Most importantly, NTT designed the phones and told the manufacturers to make them - the NTT logo is on the phone, the manufacturer isn't (hard to replicate anywhere except Japan). The end to end i-mode architecture is a bit like MacOS - quite proprietary but it's very easy to use (see http://www.useit.com/ for an article on this). Also, NTT takes only 9% of the official content providers' revenues, compared to the Euro wireless providers who typically take about half for premium SMS services. Guess which one has more providers, more revenues and more profits...

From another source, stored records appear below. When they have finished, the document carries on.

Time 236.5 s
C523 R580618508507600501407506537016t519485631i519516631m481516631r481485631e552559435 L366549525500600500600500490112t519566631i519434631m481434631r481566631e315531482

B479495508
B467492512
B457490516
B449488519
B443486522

3G isn't a protocol either, but CDMA2000 and UMTS are suites of protocols that conform to the ITU-T's '3G vision' - aka IMT-2000, which is even more fluffy and vaporous than 3G is!
I mostly agree with you about i-mode vs WAP (see my post elsewhere about WAP's brokenness). The phones in the UK are nowhere near i-mode or i-appli in ease of use, and FOMA is further ahead still. The new 3G phones coming out this year in Europe may give FOMA a run for its money, but ease of use is still the critical issue - i-mode and FOMA seem to be designed on the MacOS model, i.e. an end to end design that is highly usable. European and US 3G won't have that level of integration.
However, GPRS is packet-mode and now rolled out on 3 out of 4 UK networks (not sure about one2one), and in many other European countries. It's faster than i-mode's PDC-P (which is 9.6 Kbps), up to 30-50 Kbps depending on cell site, following wind, etc. And of course GPRS is always-on, like PDC-P.
Phones that can do everything web related won't make a big impact in the US. Almost everybody, or everybody interested in being connect has bought themselves a PC (Mac, WebTV, etc.) that these phones will do little for them. I, for one, have internet access at school, work (from where I am posting now), any public library, and home. What would I need access in my pocket for? Another point to this is that the tech community (read geeks)are usually the main buyers of gadgets, and why would they want to subject themselves to browsing on a 2.5" screen rather than their 21" CRT?